Climate data for Bellambi (34°22′S 150°56′E﻿ / ﻿34.37°S 150.93°E) (10 m (33 ft) AMSL) (1988-2025)
| Month | Jan | Feb | Mar | Apr | May | Jun | Jul | Aug | Sep | Oct | Nov | Dec | Year |
| Record high °C (°F) | 43.7 (110.7) | 39.5 (103.1) | 38.4 (101.1) | 32.2 (90.0) | 28.0 (82.4) | 24.4 (75.9) | 26.8 (80.2) | 30.2 (86.4) | 33.9 (93.0) | 37.7 (99.9) | 39.8 (103.6) | 38.3 (100.9) | 43.7 (110.7) |
| Mean daily maximum °C (°F) | 25.0 (77.0) | 24.9 (76.8) | 24.1 (75.4) | 22.4 (72.3) | 19.9 (67.8) | 17.7 (63.9) | 17.2 (63.0) | 18.2 (64.8) | 20.3 (68.5) | 21.7 (71.1) | 22.4 (72.3) | 24.0 (75.2) | 21.5 (70.7) |
| Mean daily minimum °C (°F) | 19.2 (66.6) | 19.2 (66.6) | 18.2 (64.8) | 15.7 (60.3) | 13.1 (55.6) | 11.1 (52.0) | 10.2 (50.4) | 10.7 (51.3) | 12.5 (54.5) | 14.1 (57.4) | 15.8 (60.4) | 17.5 (63.5) | 14.8 (58.6) |
| Record low °C (°F) | 12.8 (55.0) | 13.1 (55.6) | 10.9 (51.6) | 9.0 (48.2) | 6.0 (42.8) | 5.4 (41.7) | 4.1 (39.4) | 5.3 (41.5) | 6.2 (43.2) | 6.1 (43.0) | 8.9 (48.0) | 10.8 (51.4) | 4.1 (39.4) |
| Average precipitation mm (inches) | 86.7 (3.41) | 150.5 (5.93) | 123.5 (4.86) | 103.5 (4.07) | 85.0 (3.35) | 111.0 (4.37) | 87.1 (3.43) | 88.5 (3.48) | 62.5 (2.46) | 78.1 (3.07) | 100.6 (3.96) | 75.6 (2.98) | 1,146.2 (45.13) |
| Average precipitation days (≥ 0.2 mm) | 12.7 | 13.6 | 13.8 | 10.3 | 9.1 | 10.1 | 8.7 | 8.0 | 9.0 | 11.2 | 12.1 | 11.9 | 130.5 |
| Average afternoon relative humidity (%) | 72 | 74 | 70 | 67 | 61 | 59 | 56 | 54 | 61 | 64 | 70 | 69 | 65 |
| Average dew point °C (°F) | 17.4 (63.3) | 18.2 (64.8) | 16.6 (61.9) | 13.9 (57.0) | 10.3 (50.5) | 7.8 (46.0) | 6.3 (43.3) | 6.4 (43.5) | 9.5 (49.1) | 11.2 (52.2) | 14.0 (57.2) | 15.6 (60.1) | 12.3 (54.1) |
Source: Bureau of Meteorology (1988-2025)

==Population==
According to the of Population, there were 4,039 people in Bellambi.

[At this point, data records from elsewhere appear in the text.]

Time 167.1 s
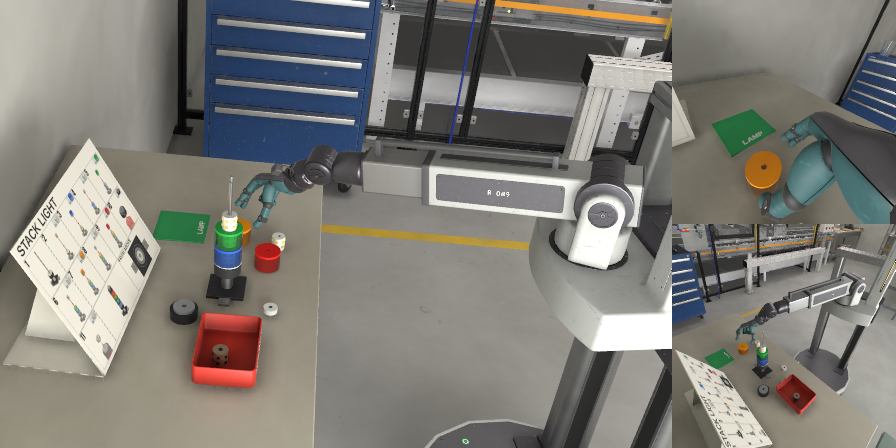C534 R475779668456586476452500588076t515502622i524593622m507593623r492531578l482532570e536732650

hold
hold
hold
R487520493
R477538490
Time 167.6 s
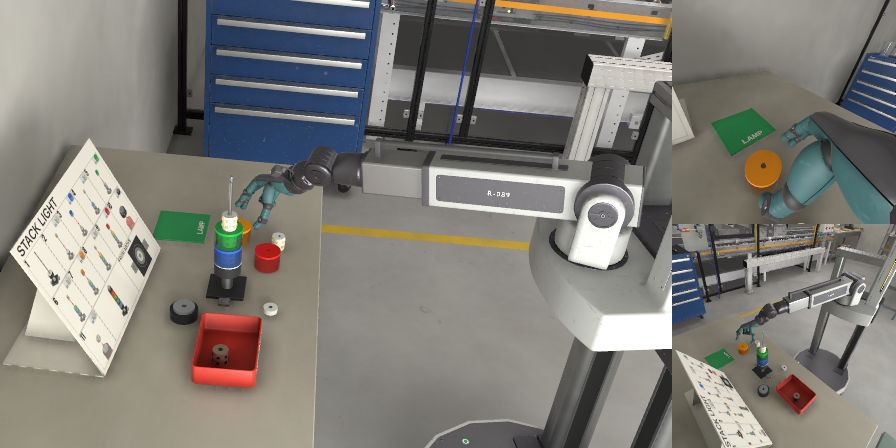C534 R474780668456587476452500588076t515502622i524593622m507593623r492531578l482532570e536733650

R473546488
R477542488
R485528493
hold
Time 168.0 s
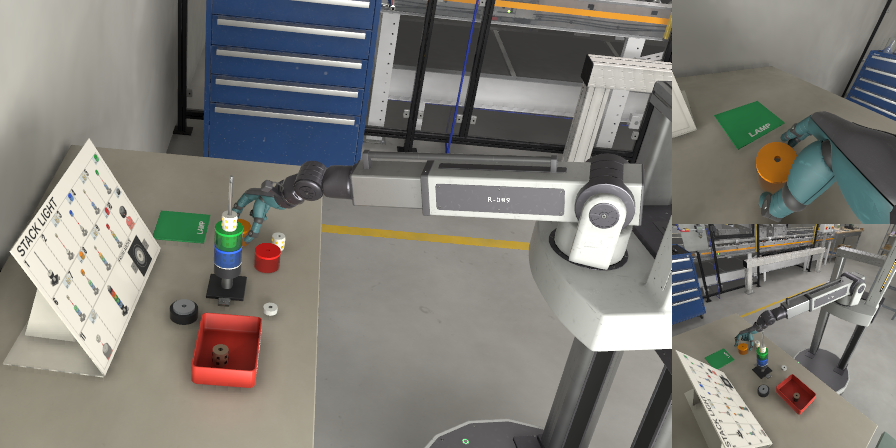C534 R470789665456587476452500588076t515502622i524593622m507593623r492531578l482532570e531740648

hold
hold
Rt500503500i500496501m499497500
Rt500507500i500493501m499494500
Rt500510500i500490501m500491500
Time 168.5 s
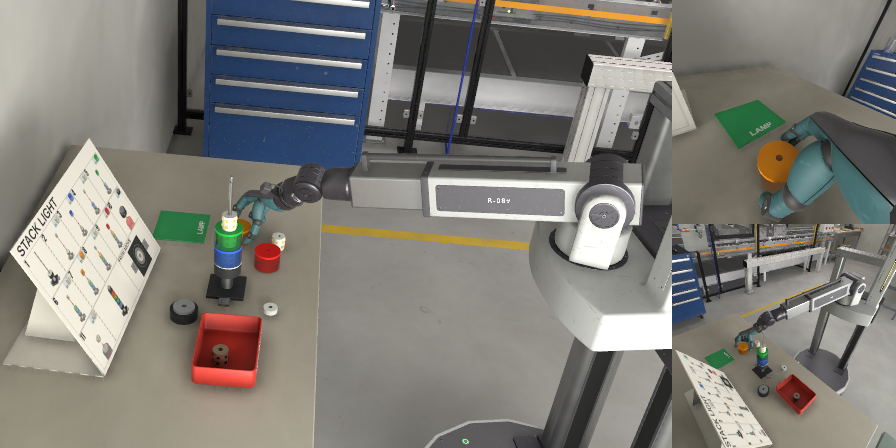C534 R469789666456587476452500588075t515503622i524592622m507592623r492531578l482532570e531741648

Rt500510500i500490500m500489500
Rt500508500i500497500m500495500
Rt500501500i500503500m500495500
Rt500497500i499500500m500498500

- Aboriginal and Torres Strait Islander people made up 8.1% of the population.
- 73.1% of people were born in Australia. The next most common country of birth was England at 4.0%.
- 80.9% of people only spoke English at home.
- The most common responses for religion were No Religion 41.2%, Catholic 19.5% and Anglican 12.8%.